Lo que debería ser lo normal se convierte en una utopía. La realidad, tan tozuda como siempre, es que los desarrollos urbanísticos privados crecen mucho más rápidos que los públicos provocando que apenas quede luego suelo público o este sea insuficiente para el desarrollo de los equipamientos educativos, sociales, medioambientales, deportivos o sanitarios necesarios. Resultando barrios o urbanizaciones colmatadas de construcciones privadas y deficitarias para garantizar el bienestar de sus vecinos.
Podemos pensar en cualquier barrio o zona pero en este artículo quiero poner el foco en una: la zona del Trapiche Norte y de su equipamiento educativo. La construcción del colegio Vargas Llosa no fue a impulso de la administración sino por la presión de las familias al tener a sus hijos en barracones prefabricados (ahora esos padres los tienen en un instituto en iguales condiciones). Era 2010 y trascurrieron tres años hasta que se construyó el que es hoy el colegio público Vargas Llosa. Los padres y madres lo consiguieron pero fue difícil al no tener toda esta zona mucho suelo para estos usos lo que provocó un colegio embutido en una de las pocas pastillas urbanísticas disponibles, en una zona ya colapsada. Con el consiguiente perjuicio a los vecinos y las familias de los alumnos que apenas disponen de aparcamientos para dejar a sus hijos con comodidad ante el ritmo de vida frenético que nos impone esta sociedad moderna.
Este pasado martes un padre aparcó junto a este colegio para dejar a su hija en el día de su graduación de infantil. Hizo una parada de un par de minutos como podemos hacer otros padres. A lo mejor de forma indebida pero sin molestar a nadie ni obstaculizar el tráfico pero el policía que estaba allí no se lo puso fácil. Realmente cumplía con su deber pero ante la amenaza de la multa y la retirada del coche por la grúa llevó al padre en cuestión a no parar y a terminar arrollando ligeramente al policía con su vehículo.
Si vemos el vídeo del suceso en las redes y solo analizamos ese fragmento las conclusiones pueden ser rápidas. Pero lo que ocurrió muchos sabían que tarde o temprano podría llegar a pasar. Solo era preciso que alguien tuviera un mal día.
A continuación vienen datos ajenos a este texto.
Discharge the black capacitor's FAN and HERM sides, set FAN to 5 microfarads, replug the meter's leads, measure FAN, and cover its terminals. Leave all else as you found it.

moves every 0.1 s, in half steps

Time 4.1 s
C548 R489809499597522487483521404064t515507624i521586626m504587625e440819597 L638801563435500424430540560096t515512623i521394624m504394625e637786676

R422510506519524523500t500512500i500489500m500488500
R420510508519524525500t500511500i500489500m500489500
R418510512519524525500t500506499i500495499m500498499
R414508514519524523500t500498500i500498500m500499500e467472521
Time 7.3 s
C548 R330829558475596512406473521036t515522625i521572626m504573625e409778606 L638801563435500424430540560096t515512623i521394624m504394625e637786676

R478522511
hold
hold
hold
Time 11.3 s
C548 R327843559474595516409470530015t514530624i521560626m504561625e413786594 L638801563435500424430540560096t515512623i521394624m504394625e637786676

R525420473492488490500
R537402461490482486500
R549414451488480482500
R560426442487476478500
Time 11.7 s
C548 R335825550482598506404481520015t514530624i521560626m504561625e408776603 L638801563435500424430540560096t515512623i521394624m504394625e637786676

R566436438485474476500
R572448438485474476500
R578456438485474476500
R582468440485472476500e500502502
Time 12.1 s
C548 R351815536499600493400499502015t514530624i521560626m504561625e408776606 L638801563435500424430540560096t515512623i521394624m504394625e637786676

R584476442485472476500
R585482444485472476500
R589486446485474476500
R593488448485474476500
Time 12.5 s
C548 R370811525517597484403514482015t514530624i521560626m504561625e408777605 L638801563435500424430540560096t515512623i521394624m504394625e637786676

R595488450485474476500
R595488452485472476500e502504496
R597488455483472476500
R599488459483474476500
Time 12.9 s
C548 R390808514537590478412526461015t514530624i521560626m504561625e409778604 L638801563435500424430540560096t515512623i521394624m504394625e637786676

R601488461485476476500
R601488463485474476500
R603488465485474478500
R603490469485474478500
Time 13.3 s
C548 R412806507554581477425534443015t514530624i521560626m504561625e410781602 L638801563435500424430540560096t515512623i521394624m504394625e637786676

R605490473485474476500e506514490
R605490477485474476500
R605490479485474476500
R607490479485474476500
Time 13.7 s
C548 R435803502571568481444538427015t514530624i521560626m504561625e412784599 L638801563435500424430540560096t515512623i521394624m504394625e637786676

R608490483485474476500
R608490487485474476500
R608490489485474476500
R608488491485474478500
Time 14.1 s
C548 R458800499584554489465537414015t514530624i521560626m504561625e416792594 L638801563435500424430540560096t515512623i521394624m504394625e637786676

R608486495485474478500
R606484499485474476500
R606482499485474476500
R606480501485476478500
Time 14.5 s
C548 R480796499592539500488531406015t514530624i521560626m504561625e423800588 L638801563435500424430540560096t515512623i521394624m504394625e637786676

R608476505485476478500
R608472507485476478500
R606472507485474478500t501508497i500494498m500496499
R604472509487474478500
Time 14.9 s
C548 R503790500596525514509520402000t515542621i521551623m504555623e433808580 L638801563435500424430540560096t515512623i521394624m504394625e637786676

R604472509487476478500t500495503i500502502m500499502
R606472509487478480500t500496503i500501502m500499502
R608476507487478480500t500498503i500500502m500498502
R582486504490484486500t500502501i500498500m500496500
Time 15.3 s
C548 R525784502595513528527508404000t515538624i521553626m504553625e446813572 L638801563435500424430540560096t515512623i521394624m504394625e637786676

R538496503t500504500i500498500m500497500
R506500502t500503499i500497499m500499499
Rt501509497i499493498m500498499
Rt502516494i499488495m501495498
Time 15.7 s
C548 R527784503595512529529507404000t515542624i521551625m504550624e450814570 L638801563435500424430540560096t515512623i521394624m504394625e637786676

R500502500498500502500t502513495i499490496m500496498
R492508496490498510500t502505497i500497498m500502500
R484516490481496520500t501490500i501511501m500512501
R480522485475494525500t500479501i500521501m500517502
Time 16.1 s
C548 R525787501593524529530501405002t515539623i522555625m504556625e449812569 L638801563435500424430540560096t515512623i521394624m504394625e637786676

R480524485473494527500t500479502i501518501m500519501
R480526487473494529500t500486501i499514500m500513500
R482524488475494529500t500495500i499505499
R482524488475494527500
Al padre le va a costar caro. No solo el escarnio de llevárselo con grilletes y enfrentarse a un delito penal y la correspondiente sanción económica. No tiene justificación alguna lo que hizo este padre pero lo que le sucedió a él puede pasarle a cualquiera. Solo basta un día con más prisas de lo habitual y no tener la paciencia necesaria para aguantar un perorata de un agente del orden sin la debida educación.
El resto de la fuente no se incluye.